C. The Importance of Due Process
The entire process of preparing a Panchnama is rooted in the principles of due process and fair play. As underscored in Achyutrao Dattatraya v. The State Of Maharashtra [17], "it is essential that the requisite procedural precautions be adhered to at all stages relating to the recording of the panchanama in question." Any deviation that casts doubt on the genuineness or accuracy of the Panchnama can have serious repercussions for the prosecution's case, as the Panchnama is often a cornerstone of evidence relating to searches, seizures, and discoveries.
VI. Conclusion
In conclusion, the legal position in Indian criminal jurisprudence predominantly treats the Panchnama not as substantive evidence in itself, but as a contemporaneous record whose contents must be proved by the substantive testimony of the Panch witnesses (or other competent witnesses) in court. Its primary evidentiary function is corroborative, lending credence to the oral depositions of those who witnessed the events it documents, under Section 157 of the Indian Evidence Act. While a Panchnama is a document of considerable importance in criminal investigations, ensuring transparency and providing a detailed account of investigative steps like searches and seizures, its contents do not become automatically proved merely by its production before the court.
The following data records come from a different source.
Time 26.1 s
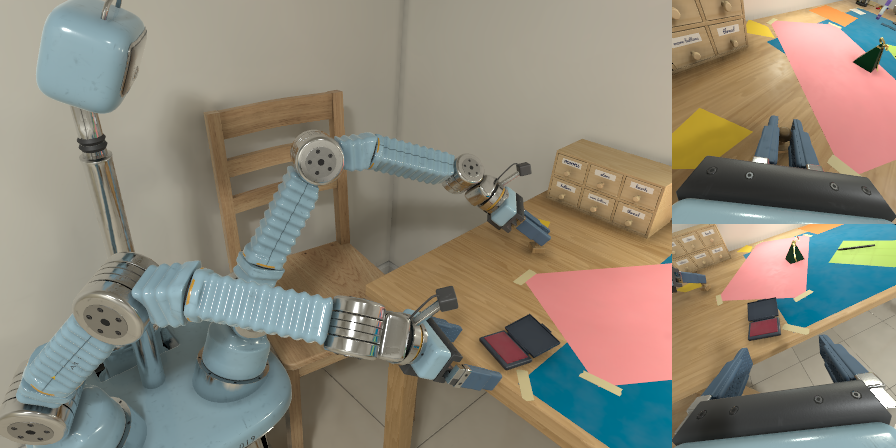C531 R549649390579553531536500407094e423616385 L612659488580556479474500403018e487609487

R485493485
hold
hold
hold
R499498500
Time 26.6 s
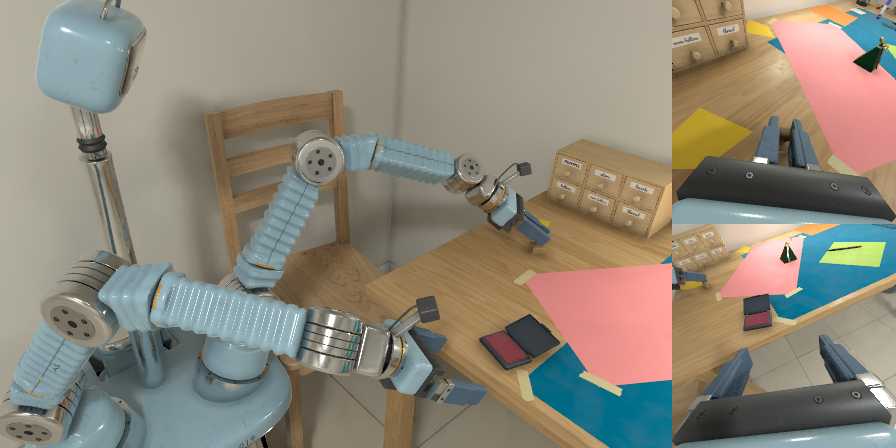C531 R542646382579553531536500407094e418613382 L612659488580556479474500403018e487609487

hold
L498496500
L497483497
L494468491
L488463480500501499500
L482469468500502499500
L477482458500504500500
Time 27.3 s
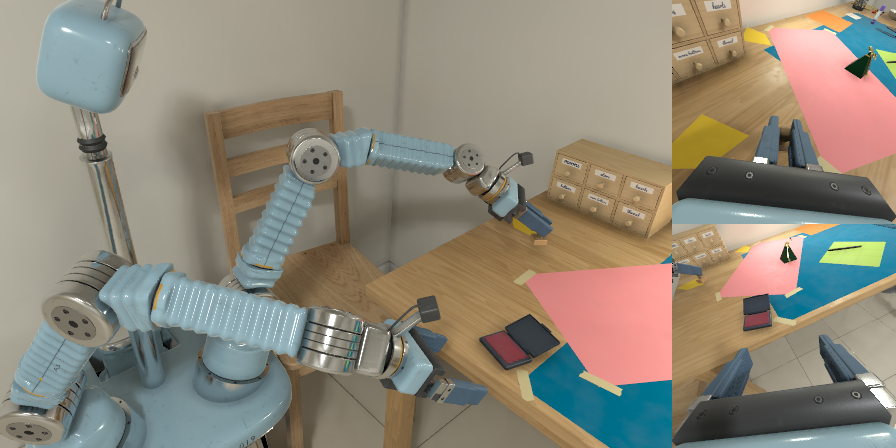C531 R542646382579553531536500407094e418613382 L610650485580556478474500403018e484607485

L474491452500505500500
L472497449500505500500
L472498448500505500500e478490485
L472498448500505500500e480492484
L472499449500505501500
The value and weight attached to a Panchnama are contingent upon several factors: the credibility and independence of the Panch witnesses, the consistency of their court testimony with the Panchnama's contents, the meticulousness with which the Panchnama has been prepared, and the adherence to statutory procedures, particularly those enshrined in Section 100 CrPC. While certain tribunals or specific legislative contexts might appear to accord it a more direct evidentiary role, the overarching principle in criminal trials, as laid down by the Supreme Court, is that the substantive proof of the facts mentioned in a Panchnama comes from the mouths of the witnesses who depose in court, not from the document per se. The Panchnama remains an indispensable tool for the administration of criminal justice, but its evidentiary status must be correctly understood within the established framework of Indian evidence law.